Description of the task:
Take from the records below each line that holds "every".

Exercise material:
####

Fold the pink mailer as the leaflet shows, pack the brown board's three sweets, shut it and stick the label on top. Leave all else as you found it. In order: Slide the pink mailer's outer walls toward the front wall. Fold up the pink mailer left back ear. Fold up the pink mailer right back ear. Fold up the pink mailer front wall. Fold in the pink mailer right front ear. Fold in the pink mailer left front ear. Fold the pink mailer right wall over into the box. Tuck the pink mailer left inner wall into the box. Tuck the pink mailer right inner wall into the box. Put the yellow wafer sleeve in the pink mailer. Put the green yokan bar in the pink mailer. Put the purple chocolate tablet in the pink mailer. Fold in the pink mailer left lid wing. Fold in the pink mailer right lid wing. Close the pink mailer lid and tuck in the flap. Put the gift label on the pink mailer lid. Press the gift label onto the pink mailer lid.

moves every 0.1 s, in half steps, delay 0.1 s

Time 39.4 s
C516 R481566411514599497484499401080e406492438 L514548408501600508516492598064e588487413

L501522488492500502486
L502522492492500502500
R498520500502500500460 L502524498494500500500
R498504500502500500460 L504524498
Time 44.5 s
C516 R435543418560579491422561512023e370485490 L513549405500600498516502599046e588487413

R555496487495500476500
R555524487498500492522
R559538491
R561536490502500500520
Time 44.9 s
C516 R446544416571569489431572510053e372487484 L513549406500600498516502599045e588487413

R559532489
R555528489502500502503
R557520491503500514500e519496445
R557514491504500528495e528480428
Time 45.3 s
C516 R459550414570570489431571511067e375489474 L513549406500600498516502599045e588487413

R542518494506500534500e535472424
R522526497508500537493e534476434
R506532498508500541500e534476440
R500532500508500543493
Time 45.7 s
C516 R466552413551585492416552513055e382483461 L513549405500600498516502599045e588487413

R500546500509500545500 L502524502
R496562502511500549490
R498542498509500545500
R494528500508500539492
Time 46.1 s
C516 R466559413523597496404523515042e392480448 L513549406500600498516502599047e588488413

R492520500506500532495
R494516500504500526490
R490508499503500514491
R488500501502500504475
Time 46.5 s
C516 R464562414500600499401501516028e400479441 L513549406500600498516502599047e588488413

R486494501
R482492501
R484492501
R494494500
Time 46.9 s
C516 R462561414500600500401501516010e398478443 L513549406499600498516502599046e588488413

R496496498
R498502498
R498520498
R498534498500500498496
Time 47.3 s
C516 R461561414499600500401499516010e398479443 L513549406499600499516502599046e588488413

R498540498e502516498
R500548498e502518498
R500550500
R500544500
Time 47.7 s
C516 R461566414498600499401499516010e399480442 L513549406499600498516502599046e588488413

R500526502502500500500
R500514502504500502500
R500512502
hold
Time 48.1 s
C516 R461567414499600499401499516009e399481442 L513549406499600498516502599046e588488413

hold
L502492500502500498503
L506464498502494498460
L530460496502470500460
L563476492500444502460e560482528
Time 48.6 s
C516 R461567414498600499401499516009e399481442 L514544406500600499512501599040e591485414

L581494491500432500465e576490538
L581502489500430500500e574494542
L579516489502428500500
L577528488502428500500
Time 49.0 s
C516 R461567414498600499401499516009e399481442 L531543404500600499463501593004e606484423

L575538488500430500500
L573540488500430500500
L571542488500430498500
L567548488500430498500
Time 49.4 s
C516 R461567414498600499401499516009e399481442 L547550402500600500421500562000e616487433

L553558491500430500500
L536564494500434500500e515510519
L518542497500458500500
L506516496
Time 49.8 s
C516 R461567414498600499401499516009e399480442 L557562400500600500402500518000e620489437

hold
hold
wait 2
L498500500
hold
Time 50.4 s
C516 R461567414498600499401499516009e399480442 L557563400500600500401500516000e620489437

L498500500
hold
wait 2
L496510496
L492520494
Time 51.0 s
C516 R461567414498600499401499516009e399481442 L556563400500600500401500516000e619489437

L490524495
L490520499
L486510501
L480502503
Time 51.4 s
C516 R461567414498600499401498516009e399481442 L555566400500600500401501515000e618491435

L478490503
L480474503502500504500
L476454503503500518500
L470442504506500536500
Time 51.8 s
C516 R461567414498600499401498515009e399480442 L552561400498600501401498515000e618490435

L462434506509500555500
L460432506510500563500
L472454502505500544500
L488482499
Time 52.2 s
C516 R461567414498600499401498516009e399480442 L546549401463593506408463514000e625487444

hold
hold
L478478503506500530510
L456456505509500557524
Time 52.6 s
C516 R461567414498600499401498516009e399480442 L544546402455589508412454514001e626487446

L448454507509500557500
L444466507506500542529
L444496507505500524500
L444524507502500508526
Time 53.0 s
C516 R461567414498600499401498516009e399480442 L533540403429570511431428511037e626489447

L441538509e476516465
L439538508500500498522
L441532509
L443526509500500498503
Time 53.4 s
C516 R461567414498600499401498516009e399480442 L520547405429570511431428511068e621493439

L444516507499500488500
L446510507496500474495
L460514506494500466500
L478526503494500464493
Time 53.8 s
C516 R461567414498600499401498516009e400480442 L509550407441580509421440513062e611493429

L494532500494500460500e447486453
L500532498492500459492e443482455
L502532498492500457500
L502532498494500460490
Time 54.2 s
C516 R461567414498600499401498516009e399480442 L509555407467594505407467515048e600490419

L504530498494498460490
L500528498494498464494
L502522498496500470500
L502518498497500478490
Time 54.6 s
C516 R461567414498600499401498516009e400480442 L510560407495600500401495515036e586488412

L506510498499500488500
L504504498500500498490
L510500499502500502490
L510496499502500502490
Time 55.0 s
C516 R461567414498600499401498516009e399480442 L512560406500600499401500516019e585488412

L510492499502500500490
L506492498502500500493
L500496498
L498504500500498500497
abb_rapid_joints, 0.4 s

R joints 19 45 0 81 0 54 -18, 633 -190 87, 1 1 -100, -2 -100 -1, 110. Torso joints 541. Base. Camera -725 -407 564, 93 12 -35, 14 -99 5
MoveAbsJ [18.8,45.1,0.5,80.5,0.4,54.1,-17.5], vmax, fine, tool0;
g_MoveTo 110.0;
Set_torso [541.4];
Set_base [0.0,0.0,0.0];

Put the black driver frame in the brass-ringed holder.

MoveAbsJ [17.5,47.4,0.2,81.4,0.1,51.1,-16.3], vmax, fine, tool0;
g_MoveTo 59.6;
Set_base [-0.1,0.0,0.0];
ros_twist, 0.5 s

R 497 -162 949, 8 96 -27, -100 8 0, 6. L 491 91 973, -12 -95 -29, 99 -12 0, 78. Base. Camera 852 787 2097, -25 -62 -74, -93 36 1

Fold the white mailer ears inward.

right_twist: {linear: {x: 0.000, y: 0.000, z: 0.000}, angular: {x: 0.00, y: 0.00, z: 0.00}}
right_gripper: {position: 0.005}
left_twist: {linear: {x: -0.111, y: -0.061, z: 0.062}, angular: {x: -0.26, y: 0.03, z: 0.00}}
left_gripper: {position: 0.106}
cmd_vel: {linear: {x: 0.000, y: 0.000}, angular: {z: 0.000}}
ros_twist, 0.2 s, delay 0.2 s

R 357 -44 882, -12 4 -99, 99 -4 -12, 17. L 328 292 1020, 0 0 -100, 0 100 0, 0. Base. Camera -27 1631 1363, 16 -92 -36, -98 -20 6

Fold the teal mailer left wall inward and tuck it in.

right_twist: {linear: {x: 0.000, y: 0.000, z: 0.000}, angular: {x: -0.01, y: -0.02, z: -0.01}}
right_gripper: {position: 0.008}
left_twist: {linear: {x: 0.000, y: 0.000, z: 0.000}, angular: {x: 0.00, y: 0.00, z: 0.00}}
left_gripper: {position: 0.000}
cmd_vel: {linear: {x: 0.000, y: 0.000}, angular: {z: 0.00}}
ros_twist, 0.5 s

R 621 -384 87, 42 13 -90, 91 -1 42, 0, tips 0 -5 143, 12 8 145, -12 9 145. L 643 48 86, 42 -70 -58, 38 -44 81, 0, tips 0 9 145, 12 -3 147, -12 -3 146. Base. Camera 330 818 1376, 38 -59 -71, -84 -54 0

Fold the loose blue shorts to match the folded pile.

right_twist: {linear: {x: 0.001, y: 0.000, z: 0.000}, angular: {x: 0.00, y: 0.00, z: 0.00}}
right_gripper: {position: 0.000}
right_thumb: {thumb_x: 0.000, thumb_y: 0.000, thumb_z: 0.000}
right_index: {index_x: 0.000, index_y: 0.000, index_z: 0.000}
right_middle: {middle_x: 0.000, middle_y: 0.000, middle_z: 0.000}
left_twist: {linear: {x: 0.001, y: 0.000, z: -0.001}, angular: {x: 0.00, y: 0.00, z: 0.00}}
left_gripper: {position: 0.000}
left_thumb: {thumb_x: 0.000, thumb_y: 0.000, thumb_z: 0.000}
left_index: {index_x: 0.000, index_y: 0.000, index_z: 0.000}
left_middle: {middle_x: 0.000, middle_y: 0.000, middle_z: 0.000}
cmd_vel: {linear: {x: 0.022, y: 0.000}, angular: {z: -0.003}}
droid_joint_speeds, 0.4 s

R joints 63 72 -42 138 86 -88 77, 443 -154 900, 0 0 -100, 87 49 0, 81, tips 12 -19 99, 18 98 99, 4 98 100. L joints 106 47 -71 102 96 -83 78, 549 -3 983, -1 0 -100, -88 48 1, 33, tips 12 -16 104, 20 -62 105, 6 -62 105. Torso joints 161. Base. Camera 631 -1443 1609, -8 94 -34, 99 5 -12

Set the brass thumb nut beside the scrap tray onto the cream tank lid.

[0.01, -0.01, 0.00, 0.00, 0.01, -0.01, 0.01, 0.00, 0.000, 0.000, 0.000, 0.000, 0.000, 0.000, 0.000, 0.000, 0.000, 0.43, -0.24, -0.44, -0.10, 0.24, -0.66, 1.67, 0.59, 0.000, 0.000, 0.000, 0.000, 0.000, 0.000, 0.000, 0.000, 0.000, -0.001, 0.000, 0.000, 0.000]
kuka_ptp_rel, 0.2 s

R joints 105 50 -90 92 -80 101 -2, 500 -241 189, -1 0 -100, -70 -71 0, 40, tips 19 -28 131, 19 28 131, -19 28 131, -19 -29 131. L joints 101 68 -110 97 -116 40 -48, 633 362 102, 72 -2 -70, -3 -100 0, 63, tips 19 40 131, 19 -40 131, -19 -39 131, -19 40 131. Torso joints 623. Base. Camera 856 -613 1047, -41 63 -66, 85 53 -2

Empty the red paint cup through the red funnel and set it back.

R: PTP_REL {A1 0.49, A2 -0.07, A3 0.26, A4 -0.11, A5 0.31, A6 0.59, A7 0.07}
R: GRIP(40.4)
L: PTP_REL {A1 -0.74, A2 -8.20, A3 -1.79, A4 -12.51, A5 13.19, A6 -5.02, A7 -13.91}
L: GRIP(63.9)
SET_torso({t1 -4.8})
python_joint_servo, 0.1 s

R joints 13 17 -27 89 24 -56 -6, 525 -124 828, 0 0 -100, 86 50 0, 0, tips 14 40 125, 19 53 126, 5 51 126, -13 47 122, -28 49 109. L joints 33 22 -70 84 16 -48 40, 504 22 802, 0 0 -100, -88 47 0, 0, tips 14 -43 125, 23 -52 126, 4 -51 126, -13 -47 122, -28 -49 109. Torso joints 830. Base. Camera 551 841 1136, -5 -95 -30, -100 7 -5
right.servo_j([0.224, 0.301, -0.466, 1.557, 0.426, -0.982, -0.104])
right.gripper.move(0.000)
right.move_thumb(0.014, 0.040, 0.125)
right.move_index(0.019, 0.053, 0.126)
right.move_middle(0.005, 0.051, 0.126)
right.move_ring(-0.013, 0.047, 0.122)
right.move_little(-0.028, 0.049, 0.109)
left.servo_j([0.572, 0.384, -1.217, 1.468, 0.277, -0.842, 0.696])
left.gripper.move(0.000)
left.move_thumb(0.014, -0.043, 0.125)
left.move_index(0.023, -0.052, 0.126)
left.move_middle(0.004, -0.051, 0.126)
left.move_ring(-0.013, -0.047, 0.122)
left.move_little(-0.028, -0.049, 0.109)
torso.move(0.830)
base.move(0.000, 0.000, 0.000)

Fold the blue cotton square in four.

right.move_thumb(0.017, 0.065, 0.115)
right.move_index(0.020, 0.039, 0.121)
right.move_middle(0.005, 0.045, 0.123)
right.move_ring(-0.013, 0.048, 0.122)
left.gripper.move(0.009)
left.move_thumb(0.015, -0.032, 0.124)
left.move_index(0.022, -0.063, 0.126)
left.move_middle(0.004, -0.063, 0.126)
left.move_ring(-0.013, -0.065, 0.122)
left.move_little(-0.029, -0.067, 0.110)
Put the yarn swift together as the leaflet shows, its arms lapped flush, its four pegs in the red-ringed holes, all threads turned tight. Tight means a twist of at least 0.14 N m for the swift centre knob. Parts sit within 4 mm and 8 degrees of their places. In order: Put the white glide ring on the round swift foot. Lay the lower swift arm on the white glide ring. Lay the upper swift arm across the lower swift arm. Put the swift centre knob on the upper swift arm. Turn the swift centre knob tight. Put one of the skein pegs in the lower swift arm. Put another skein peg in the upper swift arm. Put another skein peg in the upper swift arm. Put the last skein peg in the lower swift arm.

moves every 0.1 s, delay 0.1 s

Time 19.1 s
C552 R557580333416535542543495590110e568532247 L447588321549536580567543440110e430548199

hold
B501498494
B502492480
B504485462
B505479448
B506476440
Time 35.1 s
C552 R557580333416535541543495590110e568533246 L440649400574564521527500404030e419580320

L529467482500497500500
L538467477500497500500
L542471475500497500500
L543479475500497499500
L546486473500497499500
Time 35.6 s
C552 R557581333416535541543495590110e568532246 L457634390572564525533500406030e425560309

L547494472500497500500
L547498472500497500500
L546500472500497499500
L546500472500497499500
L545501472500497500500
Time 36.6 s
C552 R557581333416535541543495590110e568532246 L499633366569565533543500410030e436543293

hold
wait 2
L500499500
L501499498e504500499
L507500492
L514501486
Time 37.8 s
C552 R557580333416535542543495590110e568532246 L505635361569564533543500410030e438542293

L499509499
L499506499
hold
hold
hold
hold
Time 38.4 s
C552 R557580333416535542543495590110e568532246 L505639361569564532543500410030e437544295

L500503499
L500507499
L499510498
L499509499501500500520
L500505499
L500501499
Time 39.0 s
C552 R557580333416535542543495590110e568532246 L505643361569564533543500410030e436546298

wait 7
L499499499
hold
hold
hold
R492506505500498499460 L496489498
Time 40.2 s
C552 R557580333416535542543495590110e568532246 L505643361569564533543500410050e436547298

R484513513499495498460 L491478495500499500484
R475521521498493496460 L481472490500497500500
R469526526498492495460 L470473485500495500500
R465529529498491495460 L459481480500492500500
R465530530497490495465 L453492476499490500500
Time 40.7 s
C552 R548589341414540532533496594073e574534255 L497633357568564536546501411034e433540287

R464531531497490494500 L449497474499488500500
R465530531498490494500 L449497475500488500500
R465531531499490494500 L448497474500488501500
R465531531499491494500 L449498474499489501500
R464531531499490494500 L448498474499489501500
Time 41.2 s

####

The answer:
moves every 0.1 s, in half steps, delay 0.1 s
moves every 0.1 s, delay 0.1 s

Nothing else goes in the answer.